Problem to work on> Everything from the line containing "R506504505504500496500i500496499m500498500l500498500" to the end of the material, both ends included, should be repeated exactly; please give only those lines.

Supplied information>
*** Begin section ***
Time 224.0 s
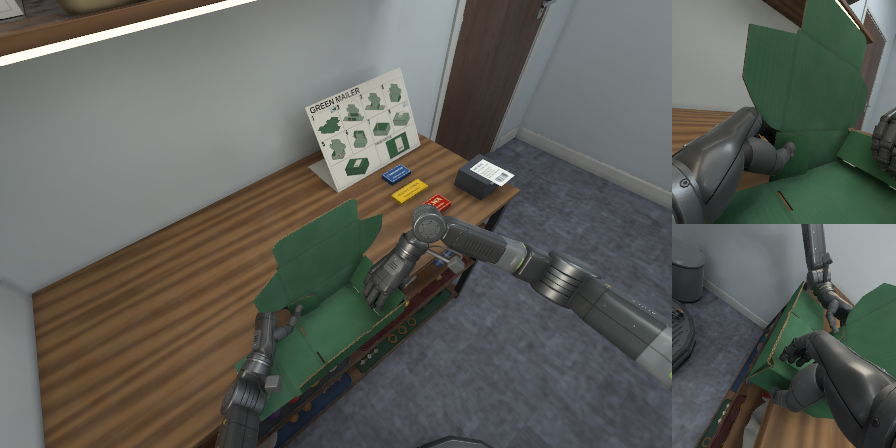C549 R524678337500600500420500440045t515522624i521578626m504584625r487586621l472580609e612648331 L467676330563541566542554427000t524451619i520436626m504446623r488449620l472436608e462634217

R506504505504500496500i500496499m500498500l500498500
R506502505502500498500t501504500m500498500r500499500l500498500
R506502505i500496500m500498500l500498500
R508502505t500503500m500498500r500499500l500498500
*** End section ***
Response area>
R506504505504500496500i500496499m500498500l500498500
R506502505502500498500t501504500m500498500r500499500l500498500
R506502505i500496500m500498500l500498500
R508502505t500503500m500498500r500499500l500498500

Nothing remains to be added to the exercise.